Both, the original channel and the masqueraded channel use a datastore with same content.
As both try to clean it up the program crashes.

By: Mark Michelson (mmichelson) 2008-04-03 15:47:26

pguido and nreinartz: Great feedback! I will look at this further on Monday, since I will be on vacation until then. Thanks to your input, this shouldn't be a problem to solve.

By: Norbert Reinartz (nreinartz) 2008-04-04 07:58:17

Created a patch to fix the software crash described above.
This patch has been tested with 1.4.18.1. It works but I don't know if there are some negative effects.
Its more a dirty workaround as it doesn't fix the problem which is more general.
How should data stores be handled if they are duplicated by masquerade of a channel?

By: Mark Michelson (mmichelson) 2008-04-07 18:50:17

nreinartz: I am unable to view your patch because your license is still pending, but I thought I'd comment on your last question regarding how to handle datastores when they are duplicated during a masquerade.

The answer is that the datastore actually is not duplicated during a masquerade. During a masquerade, the AST_LIST_APPEND_LIST macro is called, which actually moves the list of datastores from one channel to the other. It does not copy them. The problem is that app_dial still has a reference to the datastore which has been moved. So what is happening is that app_dial calls ast_datastore_free() on the datastore that has actually been moved to a completely different channel than it was on to begin with. I have in mind a patch to fix this, but I'm curious to see first if you had the same idea with the patch you uploaded. I would expect your license to be approved some time tomorrow, so I'll have a look at it then.

Thanks for the help on this and for the good questions.

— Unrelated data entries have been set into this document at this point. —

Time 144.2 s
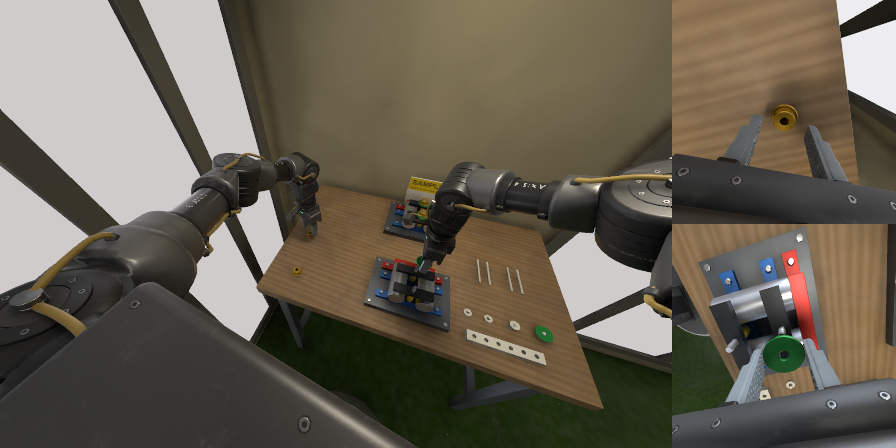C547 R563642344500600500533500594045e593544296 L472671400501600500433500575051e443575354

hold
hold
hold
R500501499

It's always fun to discuss things like this.

By: Mark Michelson (mmichelson) 2008-04-14 10:42:23

nreinartz: I just had a look at your patch, and I see what you were trying to accomplish, but based on what I told you in my previous note, that won't work well since the datastores aren't actually copied during a masquerade. Also, calling AST_LIST_HEAD_INIT_NOLOCK is not necessary in that scenario.

I'll be committing a fix for this issue as soon as possible.

By: Digium Subversion (svnbot) 2008-04-14 11:19:31

Repository: asterisk
Revision: 114112

U   branches/1.4/apps/app_dial.c
U   branches/1.4/apps/app_queue.c

------------------------------------------------------------------------
r114112 | mmichelson | 2008-04-14 11:19:29 -0500 (Mon, 14 Apr 2008) | 9 lines

If the datastore has been moved to another channel due to a masquerade, then
freeing the datastore here causes an eventual double free when the new channel
hangs up. We should only free the datastore if we were able to successfully remove
it from the channel we are referencing (i.e. the datastore was not moved).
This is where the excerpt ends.